James Cameron, Google Executives, Billionaires to Mine for Asteroids?
They've announced that they're forming a new "space exploration company."
April 21, 2012— -- Film director James Cameron, Google's Larry Page and Eric Schmidt, X Prize founder Peter Diamandis and billionaire Ross Perot Jr. along with a number of other incredible minds plan to take on outer space.
"If you put two Google billionaires with Microsoft billionaires with some astronauts together, you can't go wrong," said Michio Kaku, a physics professor at City University of New York.
Just what they're up to is still a mystery but they've announced that they're forming a new "space exploration company to expand earth's resource base," that will create "a new industry and a new definition of natural resources."
What does that mean?
"I can tell you that since I was a boy I've wanted to be an asteroid miner," Peter Diamandis, founder and chairman of the X Prize Foundation told Forbes.
Asteroid Mining
This is no moon mission.
No man has ever drilled into an asteroid.

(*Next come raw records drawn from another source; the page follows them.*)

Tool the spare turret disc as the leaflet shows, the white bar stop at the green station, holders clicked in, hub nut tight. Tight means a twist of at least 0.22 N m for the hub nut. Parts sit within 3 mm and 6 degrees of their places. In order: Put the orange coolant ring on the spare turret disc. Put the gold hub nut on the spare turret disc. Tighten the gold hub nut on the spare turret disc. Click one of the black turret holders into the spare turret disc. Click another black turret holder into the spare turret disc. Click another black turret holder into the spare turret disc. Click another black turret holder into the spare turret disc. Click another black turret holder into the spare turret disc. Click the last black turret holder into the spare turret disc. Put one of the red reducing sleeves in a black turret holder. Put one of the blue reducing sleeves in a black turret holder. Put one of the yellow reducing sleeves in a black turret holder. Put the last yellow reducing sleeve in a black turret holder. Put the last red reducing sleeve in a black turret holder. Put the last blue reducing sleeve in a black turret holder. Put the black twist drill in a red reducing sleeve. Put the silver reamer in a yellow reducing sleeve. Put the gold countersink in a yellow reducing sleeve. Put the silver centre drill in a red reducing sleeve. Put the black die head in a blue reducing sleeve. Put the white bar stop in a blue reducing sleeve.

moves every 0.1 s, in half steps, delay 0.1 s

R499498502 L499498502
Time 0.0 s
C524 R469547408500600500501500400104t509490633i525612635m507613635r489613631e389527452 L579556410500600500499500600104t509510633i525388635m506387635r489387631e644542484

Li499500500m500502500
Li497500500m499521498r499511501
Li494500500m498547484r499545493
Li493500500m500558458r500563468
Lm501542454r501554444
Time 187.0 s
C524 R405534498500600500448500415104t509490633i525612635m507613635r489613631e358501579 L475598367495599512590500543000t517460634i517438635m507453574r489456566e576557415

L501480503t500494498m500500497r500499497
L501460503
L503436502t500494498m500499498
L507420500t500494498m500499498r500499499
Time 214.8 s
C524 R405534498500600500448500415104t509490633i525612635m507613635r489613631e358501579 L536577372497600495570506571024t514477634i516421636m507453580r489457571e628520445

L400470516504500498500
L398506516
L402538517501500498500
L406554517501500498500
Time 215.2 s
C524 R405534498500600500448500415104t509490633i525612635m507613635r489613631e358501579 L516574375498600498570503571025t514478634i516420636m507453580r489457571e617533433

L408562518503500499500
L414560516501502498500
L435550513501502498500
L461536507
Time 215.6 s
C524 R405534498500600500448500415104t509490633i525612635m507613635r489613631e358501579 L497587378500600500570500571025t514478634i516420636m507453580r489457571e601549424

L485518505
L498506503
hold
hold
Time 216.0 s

Instead of blowing an asteroid up, the idea would be to take resources out -- minerals and compounds that may not even exist on earth could be worth millions.
It's an expensive, high-risk, dangerous endeavor.
But with America's space program winding down, Kaku and others say entrepreneurs must take on the charge of space exploration.
"I think private enterprise will boldly go where governments fear to tread. And I think the space program has been in purgatory in the last few years. NASA is an agency to nowhere. So, we need private enterprise, especially people with deep pockets to help jump start the program and maybe mining the heavens is just the ticket," Kaku said.